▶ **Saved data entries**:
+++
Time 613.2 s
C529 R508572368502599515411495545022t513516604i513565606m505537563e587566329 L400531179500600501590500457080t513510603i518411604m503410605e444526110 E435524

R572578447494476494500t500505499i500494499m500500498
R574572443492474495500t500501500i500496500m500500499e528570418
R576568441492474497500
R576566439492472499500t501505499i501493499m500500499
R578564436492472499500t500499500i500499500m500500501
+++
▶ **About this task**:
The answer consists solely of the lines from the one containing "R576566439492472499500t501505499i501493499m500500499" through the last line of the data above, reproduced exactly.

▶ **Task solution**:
R576566439492472499500t501505499i501493499m500500499
R578564436492472499500t500499500i500499500m500500501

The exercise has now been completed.